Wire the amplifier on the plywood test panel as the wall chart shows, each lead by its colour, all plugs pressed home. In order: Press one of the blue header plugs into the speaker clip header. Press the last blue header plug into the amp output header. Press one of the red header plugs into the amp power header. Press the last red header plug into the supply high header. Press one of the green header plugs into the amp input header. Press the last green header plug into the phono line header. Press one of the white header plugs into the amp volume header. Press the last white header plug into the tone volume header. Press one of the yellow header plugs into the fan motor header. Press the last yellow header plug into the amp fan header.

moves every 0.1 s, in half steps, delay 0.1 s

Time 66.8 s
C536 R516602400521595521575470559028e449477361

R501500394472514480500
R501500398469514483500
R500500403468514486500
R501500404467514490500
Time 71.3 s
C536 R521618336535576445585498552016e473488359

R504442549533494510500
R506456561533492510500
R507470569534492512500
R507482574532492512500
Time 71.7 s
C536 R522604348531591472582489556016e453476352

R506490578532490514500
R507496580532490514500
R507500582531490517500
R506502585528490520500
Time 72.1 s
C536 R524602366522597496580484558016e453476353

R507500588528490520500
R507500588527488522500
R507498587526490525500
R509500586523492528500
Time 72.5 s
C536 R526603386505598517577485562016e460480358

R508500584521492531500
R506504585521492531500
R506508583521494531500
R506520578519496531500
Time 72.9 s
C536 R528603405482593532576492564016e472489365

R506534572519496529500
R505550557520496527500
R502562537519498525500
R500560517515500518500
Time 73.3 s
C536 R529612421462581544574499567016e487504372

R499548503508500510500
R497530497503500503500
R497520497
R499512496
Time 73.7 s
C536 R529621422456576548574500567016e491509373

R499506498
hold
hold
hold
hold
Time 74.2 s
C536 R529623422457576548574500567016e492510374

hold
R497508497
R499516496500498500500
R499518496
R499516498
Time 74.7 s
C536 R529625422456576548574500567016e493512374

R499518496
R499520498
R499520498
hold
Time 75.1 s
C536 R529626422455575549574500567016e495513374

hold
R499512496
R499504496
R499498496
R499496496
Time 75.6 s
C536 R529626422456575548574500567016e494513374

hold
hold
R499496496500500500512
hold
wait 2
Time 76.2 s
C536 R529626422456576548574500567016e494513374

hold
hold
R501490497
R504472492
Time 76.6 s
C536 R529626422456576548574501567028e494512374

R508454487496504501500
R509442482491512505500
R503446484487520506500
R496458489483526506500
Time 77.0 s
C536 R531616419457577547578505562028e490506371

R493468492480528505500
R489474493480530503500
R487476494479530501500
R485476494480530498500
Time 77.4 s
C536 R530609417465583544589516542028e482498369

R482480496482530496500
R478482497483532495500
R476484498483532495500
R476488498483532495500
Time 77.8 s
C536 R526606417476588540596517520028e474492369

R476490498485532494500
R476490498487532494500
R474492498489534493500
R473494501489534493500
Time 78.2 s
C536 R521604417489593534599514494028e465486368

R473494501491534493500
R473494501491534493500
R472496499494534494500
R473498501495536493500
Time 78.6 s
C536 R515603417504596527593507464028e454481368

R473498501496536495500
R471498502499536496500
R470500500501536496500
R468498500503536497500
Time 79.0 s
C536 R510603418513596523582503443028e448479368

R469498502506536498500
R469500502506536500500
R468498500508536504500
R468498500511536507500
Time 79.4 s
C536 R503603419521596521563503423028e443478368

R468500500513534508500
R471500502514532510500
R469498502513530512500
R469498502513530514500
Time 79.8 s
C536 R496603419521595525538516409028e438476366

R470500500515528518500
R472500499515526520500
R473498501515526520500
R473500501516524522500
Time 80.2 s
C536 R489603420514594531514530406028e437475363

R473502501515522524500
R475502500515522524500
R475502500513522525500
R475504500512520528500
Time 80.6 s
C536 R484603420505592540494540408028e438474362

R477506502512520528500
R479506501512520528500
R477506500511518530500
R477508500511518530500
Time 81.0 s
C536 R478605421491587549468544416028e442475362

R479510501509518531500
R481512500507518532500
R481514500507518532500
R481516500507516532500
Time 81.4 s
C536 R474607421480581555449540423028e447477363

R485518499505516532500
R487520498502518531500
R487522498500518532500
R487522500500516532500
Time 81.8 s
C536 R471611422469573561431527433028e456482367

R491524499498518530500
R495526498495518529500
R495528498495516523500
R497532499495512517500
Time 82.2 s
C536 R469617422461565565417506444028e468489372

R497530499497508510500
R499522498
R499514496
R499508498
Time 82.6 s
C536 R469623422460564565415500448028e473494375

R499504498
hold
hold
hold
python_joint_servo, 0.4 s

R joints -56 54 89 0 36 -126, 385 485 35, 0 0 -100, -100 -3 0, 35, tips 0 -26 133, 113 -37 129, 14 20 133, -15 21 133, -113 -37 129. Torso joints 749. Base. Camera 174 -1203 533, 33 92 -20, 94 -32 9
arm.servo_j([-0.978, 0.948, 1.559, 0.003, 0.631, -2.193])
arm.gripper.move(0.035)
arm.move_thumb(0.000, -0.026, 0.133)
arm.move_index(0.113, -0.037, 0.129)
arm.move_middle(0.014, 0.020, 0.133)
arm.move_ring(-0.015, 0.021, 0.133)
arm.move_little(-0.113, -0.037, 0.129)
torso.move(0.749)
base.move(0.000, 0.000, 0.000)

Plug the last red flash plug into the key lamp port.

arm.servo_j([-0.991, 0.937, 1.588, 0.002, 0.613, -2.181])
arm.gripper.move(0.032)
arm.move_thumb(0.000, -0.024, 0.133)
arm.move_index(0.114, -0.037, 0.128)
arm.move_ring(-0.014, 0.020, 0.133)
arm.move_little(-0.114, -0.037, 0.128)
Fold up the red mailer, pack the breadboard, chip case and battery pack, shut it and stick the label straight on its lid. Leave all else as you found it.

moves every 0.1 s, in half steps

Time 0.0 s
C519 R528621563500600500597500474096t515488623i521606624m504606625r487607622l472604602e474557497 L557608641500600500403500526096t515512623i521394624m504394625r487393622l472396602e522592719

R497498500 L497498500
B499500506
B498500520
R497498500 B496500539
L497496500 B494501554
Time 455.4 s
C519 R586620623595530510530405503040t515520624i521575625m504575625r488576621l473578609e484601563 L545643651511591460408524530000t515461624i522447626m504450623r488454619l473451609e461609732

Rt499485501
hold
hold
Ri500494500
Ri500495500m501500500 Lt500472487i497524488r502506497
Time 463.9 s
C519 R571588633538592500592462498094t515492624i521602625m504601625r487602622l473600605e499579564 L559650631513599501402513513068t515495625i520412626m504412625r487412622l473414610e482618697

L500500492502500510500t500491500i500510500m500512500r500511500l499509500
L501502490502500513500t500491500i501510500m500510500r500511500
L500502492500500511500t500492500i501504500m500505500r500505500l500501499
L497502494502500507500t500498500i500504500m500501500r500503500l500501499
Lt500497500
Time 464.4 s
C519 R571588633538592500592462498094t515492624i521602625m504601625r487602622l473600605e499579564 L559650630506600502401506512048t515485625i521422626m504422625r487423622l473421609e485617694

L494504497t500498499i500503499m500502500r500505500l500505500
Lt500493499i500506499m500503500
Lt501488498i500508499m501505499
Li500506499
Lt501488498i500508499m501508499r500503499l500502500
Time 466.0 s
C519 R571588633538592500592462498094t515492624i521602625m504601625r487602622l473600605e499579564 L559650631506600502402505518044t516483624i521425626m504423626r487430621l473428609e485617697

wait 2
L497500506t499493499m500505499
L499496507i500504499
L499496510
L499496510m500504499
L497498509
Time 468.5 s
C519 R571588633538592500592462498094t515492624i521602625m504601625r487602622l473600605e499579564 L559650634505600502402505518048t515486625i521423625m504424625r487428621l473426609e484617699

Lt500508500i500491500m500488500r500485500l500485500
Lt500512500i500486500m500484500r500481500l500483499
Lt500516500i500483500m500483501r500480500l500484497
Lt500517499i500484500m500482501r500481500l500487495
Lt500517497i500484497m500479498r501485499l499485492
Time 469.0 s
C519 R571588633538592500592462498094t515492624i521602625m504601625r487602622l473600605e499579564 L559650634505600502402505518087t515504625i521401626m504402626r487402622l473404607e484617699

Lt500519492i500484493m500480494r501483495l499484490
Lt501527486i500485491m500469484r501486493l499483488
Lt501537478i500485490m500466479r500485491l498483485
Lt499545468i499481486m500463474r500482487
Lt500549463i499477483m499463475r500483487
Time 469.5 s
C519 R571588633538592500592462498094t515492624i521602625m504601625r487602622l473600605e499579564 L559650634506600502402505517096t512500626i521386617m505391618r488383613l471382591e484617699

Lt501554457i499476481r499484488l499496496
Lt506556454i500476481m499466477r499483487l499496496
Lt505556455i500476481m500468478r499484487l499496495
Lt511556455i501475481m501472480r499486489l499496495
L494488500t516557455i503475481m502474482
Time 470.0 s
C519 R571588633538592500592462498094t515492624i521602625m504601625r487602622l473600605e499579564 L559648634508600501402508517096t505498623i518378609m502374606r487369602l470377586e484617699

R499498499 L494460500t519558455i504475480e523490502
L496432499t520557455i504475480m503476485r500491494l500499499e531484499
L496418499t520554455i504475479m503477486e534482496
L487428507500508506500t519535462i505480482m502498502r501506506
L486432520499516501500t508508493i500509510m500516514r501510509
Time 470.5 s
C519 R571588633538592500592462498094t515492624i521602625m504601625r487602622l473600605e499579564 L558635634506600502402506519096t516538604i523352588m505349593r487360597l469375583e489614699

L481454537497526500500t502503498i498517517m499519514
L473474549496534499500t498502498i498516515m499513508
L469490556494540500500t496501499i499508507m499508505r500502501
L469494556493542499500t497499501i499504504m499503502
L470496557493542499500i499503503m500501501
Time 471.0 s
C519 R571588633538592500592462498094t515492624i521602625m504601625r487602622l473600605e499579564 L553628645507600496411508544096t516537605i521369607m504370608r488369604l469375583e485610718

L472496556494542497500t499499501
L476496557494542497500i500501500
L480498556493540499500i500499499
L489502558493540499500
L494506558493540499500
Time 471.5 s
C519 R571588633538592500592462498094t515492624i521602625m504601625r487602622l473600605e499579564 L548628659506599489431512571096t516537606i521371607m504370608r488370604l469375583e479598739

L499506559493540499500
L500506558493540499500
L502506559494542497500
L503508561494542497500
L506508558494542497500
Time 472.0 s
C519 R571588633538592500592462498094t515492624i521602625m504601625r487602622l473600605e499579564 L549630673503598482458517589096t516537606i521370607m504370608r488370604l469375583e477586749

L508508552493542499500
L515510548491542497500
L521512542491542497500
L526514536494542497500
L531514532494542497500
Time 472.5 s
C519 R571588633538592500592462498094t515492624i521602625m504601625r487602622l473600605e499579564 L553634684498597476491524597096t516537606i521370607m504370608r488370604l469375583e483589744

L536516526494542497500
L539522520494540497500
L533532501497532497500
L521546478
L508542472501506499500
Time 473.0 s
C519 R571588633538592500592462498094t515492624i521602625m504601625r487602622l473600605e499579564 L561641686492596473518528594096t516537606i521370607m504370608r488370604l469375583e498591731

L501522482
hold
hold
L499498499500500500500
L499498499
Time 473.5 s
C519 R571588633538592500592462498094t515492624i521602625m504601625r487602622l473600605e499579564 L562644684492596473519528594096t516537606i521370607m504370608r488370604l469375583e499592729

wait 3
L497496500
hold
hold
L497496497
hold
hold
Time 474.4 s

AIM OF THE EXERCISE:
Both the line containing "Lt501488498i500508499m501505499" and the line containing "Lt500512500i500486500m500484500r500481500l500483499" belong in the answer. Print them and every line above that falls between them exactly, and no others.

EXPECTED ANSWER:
Lt501488498i500508499m501505499
Li500506499
Lt501488498i500508499m501508499r500503499l500502500
Time 466.0 s
C519 R571588633538592500592462498094t515492624i521602625m504601625r487602622l473600605e499579564 L559650631506600502402505518044t516483624i521425626m504423626r487430621l473428609e485617697

wait 2
L497500506t499493499m500505499
L499496507i500504499
L499496510
L499496510m500504499
L497498509
Time 468.5 s
C519 R571588633538592500592462498094t515492624i521602625m504601625r487602622l473600605e499579564 L559650634505600502402505518048t515486625i521423625m504424625r487428621l473426609e484617699

Lt500508500i500491500m500488500r500485500l500485500
Lt500512500i500486500m500484500r500481500l500483499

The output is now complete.